Update February 8, 2018
All the work, plus submitting several URLs for indexing, plus doing a trick, caused the crawler to read 1,643 pages on the 5th.
Index coverage stats, however, only go to the 5th, not the day after, so it’s still not possible to know what effect our changes had. Still, the other work in the past seems to have had some effect. The number of excluded pages continues to decline, and indexed pages increases.
I’ve started to track this in a spreadsheet.
Indexed pages increased by 20.
The number of “crawl anomaly” pages dropped by 40. Pages with redirects increased by 24; that means our redirects are working.
The “noindex” tag is causing more pages to be excluded. That’s what we wanted.
“Crawled, not indexed” means that the pages got read, but haven’t been put into the search index. I think this is like a work queue. I hope the 1600+ pages crawled don’t show up in here.
I want those pages to cause the “redirect” count to increase. I’m hoping 404s decline, as well.
Clicks seem to be improving, but I really cannot tell. They have always been pretty low.
Trick to Boost the Crawl
In the Search Console, you can request to reindex a page, and then crawl all the links from that page.
What I did was create a page called the Page of Doom, and put all the links I wanted to “kill” in there. It totaled around 1000 links, from the “crawl anomaly” report.
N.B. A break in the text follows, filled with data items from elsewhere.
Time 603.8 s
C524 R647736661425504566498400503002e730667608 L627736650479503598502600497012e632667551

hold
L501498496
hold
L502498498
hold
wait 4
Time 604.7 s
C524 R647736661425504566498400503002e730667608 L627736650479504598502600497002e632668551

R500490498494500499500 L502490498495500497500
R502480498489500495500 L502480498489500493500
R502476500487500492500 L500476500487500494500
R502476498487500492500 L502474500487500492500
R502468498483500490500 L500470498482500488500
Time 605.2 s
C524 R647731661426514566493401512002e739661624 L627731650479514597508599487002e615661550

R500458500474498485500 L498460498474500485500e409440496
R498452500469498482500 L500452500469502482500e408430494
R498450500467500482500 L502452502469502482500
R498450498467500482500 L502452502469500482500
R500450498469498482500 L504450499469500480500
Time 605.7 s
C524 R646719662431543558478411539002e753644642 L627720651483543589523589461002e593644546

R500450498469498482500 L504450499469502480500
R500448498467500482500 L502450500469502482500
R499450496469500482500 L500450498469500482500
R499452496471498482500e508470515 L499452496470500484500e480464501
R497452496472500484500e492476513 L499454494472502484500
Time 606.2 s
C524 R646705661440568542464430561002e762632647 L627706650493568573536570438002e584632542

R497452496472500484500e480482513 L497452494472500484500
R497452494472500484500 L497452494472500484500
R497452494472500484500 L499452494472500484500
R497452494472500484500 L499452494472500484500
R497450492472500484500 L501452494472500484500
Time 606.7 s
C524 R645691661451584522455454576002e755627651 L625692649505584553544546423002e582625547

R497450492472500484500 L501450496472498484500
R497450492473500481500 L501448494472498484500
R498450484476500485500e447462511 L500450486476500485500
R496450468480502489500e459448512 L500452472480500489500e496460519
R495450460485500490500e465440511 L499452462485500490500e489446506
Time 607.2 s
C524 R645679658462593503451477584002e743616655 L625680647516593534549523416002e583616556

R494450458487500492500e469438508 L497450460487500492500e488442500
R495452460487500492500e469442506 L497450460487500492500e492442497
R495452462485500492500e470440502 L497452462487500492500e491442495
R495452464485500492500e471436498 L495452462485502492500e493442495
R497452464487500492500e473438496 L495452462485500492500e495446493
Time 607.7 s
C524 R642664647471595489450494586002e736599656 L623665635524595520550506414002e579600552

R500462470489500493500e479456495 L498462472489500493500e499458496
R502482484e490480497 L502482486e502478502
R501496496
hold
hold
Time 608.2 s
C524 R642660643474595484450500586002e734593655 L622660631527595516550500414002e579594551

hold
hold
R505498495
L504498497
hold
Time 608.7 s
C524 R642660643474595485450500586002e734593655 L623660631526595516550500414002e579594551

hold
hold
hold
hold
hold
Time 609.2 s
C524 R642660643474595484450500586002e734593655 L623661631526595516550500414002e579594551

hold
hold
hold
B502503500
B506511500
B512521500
These were links that now had a 301 redirect, or returned a 420, or some other status code other than 404. Some 301 redirects went to the matching page. Most went to the home page. A few went to another website. Some URLs didn’t have anywhere to go, and returned a “Gone” status code.
I downloaded the URLs from the “crawl anomaly” report, and then did some string concatenation with the spreadsheet, to produce a list of HTML links.
The code was copied into the page, and then the page was submitted to Google. Google then went into it. I’m not sure why it crawled an additional 600 pages, but that’s a nice bonus.